Face caméra

 

Quand elle tient une exclusivité, la gent journaleuse use de l’expression « face caméra ». C’est nous ou il manque des mots ?

Mais revenons à nos moutons, moutons.

Il n’y aurait donc de confession valable que « face caméra », c’est-à-dire droit dans les yeux ? Avouez que « face à la caméra » (c’est-à-dire droit dans les yeux), la manœuvre perdrait considérablement de son intérêt. « Face caméra » souligne mieux l’aptitude du professionnel à capter une parole rare. A bien causer la France, déjà moins.

 

De fait, les prépositions nous emmerdent. Elles empêchent d’aller plus vite. Il n’est pas jusqu’aux sportifs qui ne se résolvent à « jouer les Anglais » ou toute autre équipe « difficile à jouer ».

Mais alors, si X accepte de tout déballer « face caméra », qu’est-ce qui empêche de le retrouver au maquillage « face miroir » ?

Journaleux, vous êtes face responsabilités.

face-camera2Face juges, quelles circonstances atténuantes pourriez-vous plaider ?

  • « Hors caméra ». Les propos ne sont pas toujours tenus « face caméra ». Le plus souvent, ils le sont « hors micro » ou « hors antenne ». Parfois même, la locution prend du galon jusqu’à passer substantif : hors-série, hors-jeu. « Hors caméra » étant correct, la tentation de l’inverser en « face caméra » est grande, votre honneur.
  • Le double sens de face. Pour des raisons pratiques, lorsque l’interviewé cause, c’est son visage qui apparaît en gros plan. « Face caméra », messieurs les jurés, a donc tout à fait pu subir l’influence de tournures où la face est en vedette comme « face contre terre ».
  • Et après, où est le mal ? « Jaune citron » ne résume-t-il pas « jaune comme un citron » à lui tout seul ? Et que dire de « façon puzzle » ?

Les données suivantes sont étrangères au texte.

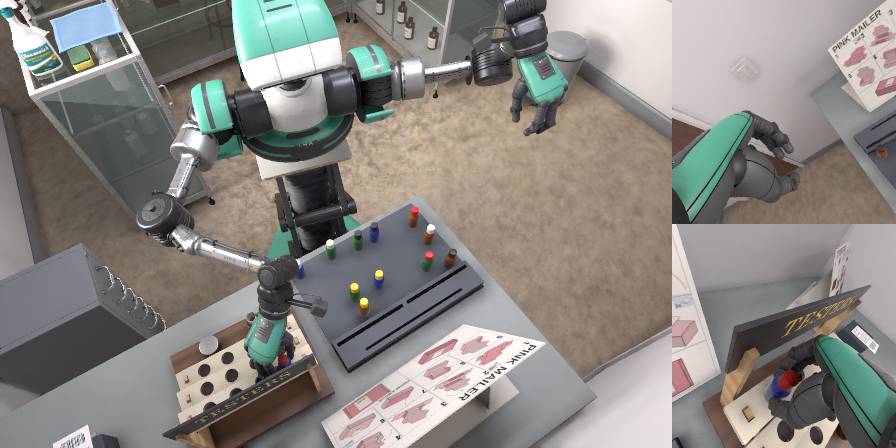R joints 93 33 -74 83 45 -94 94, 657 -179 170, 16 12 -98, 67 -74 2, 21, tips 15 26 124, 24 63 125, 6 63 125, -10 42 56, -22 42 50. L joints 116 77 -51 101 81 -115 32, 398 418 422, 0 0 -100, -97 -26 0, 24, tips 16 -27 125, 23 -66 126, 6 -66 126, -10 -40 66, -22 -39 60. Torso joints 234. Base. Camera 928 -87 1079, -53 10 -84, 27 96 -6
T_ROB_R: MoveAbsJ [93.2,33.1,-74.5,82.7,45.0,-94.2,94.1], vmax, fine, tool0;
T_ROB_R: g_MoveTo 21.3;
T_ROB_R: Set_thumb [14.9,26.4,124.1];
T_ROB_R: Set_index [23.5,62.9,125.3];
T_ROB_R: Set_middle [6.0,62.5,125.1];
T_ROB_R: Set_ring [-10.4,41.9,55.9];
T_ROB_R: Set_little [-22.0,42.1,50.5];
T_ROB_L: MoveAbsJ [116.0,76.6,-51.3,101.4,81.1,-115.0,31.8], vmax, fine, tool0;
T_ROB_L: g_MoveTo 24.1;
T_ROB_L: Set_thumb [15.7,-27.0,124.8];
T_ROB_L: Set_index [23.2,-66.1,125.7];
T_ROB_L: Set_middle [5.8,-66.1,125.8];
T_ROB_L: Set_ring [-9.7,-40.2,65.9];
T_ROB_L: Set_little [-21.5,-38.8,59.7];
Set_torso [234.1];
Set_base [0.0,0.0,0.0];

La défense est coriace. Pour l’amour langue, luttons pied pied, même s’il y a du pain planche.

Merci de votre attention.

 

« Ile flottante »

 

Vautré dans la crème anglaise, on n’avait pas vu se dresser la vérité toute nue : qu’est-ce que c’est que cette histoire d’« île flottante » ?

Mais revenons à nos moutons, moutons.

L’abus de langage – pour ne pas dire pléonasme – trompe son monde depuis la nuit des temps. Et pas seulement à l’heure du dessert.

Etendue de terre ferme émergée d’une manière durable dans les eaux,

voilà comment les dicos délimitent l’île. On soupçonne que durable a été ajouté pour couper court aux tentatives des petits malins réclamant le statut pour leur récif préféré, celui que la marée engloutit trois fois par jour.

 

Quoi qu’il arrive, l’île flotte, par définition. Elle est donc flottante, sans ça, elle coule. Dans la flotte, pour ne rien arranger.

Parce qu’on pourrait croire que tout ça forme d’énormes blocs reposant sur les fonds marins. T-t-t. Si c’était le cas, les poissons devraient contourner sur plusieurs milliers de kilomètres. Pour les Seychelles, passe encore. Mais sous l’Angleterre (ou plutôt autour), vous imaginez l’expédition ? Les sujets de la reine seraient contraints de dire farewell à leurs fish and chips.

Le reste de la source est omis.